DW poll: Most Germans oppose 'Brexit'

The majority of Germans want Great Britain to stay in the EU, according to an exclusive DW survey conducted by polling institute Infratest Dimap. Germans are not so sure how Britons will actually decide, though.

For the representative DW poll, researchers spoke with more than 1,000 Germans aged 18 and up. Seventy-eight percent of them said they wanted Great Britain to remain a member of the European Union. Only 13 percent of those asked said they were in favor of a "Brexit," a portmanteau of the words Britain and Exit.

Among young people, the difference was even more pronounced. Eighty-three percent of participants between the ages of 18 and 34 said they were in favor of Great Britain remaining an EU-member. Only 10 percent of young participants said the country should leave.

"I believe that a majority of the German population want to prevent a disintegration of the European Union," Michael Kunert, director of Infratest Dimap, told DW. "That's why there is so much support for Great Britain remaining in the EU."

Whether Great Britain stays in the EU will be decided in a referendum on June 23. British Prime Minister David Cameron is encouraging his citizens to vote for remaining in the Union and said he was campaigning with his "heart and soul." Currently, those who agree with him are in the lead - barely. But Cameron's popularity numbers are falling. According to recent polls, only 21 percent of Brits still view him favorably.

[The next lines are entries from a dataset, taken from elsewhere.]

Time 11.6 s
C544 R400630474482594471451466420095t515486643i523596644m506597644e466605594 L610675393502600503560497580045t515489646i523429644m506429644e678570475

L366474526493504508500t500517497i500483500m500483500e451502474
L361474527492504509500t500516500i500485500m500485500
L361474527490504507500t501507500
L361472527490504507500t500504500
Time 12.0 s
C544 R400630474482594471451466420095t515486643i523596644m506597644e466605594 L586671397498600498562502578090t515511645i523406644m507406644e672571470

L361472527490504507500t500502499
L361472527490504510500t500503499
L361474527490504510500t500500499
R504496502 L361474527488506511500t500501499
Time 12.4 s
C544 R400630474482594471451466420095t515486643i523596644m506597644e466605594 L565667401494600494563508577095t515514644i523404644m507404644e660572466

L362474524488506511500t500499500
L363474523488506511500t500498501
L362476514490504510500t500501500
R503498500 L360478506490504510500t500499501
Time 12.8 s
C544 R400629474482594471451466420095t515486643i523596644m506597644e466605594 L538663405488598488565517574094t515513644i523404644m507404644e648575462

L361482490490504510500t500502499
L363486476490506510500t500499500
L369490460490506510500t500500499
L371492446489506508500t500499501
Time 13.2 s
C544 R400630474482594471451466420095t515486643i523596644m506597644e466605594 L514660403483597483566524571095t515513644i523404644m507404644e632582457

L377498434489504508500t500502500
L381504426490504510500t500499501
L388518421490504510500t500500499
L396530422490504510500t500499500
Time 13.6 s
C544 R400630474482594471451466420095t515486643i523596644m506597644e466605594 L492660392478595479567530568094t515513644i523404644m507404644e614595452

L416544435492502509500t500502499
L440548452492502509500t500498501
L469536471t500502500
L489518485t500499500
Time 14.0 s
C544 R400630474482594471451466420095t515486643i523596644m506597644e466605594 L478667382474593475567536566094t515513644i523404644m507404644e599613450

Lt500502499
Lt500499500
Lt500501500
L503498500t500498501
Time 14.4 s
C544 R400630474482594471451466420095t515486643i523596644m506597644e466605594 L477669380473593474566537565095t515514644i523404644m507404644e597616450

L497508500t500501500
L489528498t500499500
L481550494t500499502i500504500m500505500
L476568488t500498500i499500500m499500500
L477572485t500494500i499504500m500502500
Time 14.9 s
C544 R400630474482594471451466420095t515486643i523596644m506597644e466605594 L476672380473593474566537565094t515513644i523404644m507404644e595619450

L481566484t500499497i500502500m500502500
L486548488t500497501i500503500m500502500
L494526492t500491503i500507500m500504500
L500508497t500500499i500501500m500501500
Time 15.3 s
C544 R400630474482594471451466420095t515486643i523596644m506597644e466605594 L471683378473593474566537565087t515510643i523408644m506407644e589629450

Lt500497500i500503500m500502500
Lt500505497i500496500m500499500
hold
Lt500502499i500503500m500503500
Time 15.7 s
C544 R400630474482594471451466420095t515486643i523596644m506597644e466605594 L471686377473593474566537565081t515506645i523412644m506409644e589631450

Majority says Brexit would make no difference

In Germany, predictions on the outcome of the referendum are split. Not even half of all participants in DW's poll believe that Great Britain's citizens will vote for their country to stay in the EU. Thirty-eight percent of Germans asked predicted that Brits would vote for a "Brexit" on June 23.

When it comes to economic consequences for the EU, more than half of the Germans believed that the Union would be neither better off financially nor worse if Great Britain left. Fifty-three percent said a "Brexit" wouldn't make a difference. Thirty-six percent said the EU would be worse off and only 2 percent believed the EU would benefit if Great Britain left.

Almost three quarters - 72 percent - of self-employed participants in the DW poll said a Brexit would make no difference for the EU financially. None of them believe the Union could benefit from Great Britain leaving.

Can Britain-EU deal convince Brits to stay?

Cameron has fought for exceptions and special treatment for Great Britain to sweeten the deal of staying in the EU and make it more appealing to British citizens. The new Britain-EU deal includes an "emergency brake" on migrants' benefits when there are high levels of migration. EU treaties will be amended to specifically state that the requirement to seek ever-closer union doesn't apply to the United Kingdom, meaning Britain can't be forced to integrate politically.

"Brexit" supporters are still not convinced. The anti-EU UK Independence Party (UKIP) has called for Great Britain to leave the Union for a long time. In preparation for the referendum, they have started the campaign Leave.EU. Outspoken UKIP leader Nigel Farage is rallying people to vote for leaving the Union in the upcoming referendum.

"The 23rd is our golden opportunity, let the battle be joined."